As to the support for "mode 0" mentioned in #2649, I'm not clear whether we want to even pretend to support it. The guarantee of no-fail writes within the allocated region would require a whole new bit of on-disk format to support; some sort of per-dataset/per-file reservation along with all the requisite accounting. Given the infrastructure provided by this patch, however, we certainly could "pretend" to support mode 0 if we cared to in order to appease applications which use a "mode 0 test" to determine whether any fallocate operations, including hole punching, are possible. I'm inclined to leave this as-is.

behlendorf · 2014-09-03T18:01:28Z

I'm not clear whether we want to even pretend to support it.

We shouldn't. It's better to be honest with the applications and return that this functionality isn't currently supported rather than pretend we provide this hard guarantee. This is definitely something we could support if someone wanted to work on it.
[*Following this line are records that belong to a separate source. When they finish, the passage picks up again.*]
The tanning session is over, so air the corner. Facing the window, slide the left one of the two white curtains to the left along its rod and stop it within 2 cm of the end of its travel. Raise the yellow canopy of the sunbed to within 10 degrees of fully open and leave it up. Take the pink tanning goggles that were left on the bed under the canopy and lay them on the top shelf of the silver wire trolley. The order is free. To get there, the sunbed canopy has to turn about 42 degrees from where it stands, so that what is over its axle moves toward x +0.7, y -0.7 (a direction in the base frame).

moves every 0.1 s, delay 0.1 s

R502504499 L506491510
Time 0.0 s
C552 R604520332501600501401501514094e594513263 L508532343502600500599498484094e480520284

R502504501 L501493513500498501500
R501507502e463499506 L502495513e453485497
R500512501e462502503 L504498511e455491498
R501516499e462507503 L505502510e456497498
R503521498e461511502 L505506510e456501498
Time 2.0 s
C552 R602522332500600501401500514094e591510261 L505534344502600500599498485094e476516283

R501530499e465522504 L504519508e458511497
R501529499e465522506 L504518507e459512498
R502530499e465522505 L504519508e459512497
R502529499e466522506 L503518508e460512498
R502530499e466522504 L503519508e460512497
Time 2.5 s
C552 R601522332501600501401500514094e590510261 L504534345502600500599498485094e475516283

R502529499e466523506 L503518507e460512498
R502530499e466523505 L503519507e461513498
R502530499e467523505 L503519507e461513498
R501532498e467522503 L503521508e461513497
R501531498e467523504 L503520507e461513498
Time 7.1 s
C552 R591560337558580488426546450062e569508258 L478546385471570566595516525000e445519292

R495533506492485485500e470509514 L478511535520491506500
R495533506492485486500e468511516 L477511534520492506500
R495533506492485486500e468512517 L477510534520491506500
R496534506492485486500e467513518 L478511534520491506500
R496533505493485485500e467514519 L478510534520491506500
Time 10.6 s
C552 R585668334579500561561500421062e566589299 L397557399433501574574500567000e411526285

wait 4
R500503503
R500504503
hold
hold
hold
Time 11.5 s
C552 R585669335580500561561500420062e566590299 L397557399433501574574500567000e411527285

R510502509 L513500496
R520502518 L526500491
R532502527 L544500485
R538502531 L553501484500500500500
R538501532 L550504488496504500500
In the meanwhile they can always set a reserveration or a refreservation on the dataset.

So far so good with the additional testing.

behlendorf · 2014-09-03T22:11:52Z

@dweeezil unfortunately I'm still able to occasionally cause xfstests 124 to fail when operating in the mixed standard/memory mapped mode. This happens perhaps 1/100 times in my testing. I haven't investigated in detail yet but I have an educated guess as to the problem.

In order to ensure the data in the page cache pages always matches what's in the ARC the pages and ARC buffers must both be updated under the zfs_range_lock. Otherwise there's a tiny window where they might be inconsistent. Somehow the logic after out: which truncates the page from the cache needs to be pulled under the lock. It looks like that's going to be complicated somewhat by the fact that zfs_extend(), zfs_trunc(), and zfs_free_range() and independently take the lock.

127  - output mismatch (see 127.out.bad)
--- 127.out 2014-09-02 20:08:06.858769002 -0700
+++ 127.out.bad 2014-09-02 20:28:10.302769121 -0700
@@ -10,4 +10,1041 @@
 === FSX Standard Mode, No Memory Mapping ===
 All operations completed A-OK!
 === FSX Standard Mode, Memory Mapping ===
-All operations completed A-OK!
+ltp/fsx -f -q -l 262144 -o 65536 -S 191110531 -N 100000 fsx_std_mmap
+READ BAD DATA: offset = 0xf307, size = 0xeba2, fname = /tank/xfstests/fsx_std_mmap
+OFFSET GOOD    BAD RANGE
+0x f307    0x0000  0x9021  0x    0
+operation# (mod 256) for the bad data may be 33
+0x f308    0x0000  0x21b5  0x    1
+operation# (mod 256) for the bad data may be 33
...

dweeezil · 2014-09-03T23:19:49Z

@behlendorf I was afraid something like that might be possible. When I was examining other file systems, I they all did their pagecache truncation [EDIT] much earlier [end EDIT] but it seemed like it ought to be possible to do it later in our case ("out:"). I really like having both the truncate_setsize() and the new code in zfs_freesp() for consistency with upstream code. It sds like we may need to push the new code down into zfs_free_range(). I'm going to try that.

EDIT: Hmm, that would put it inside the transaction.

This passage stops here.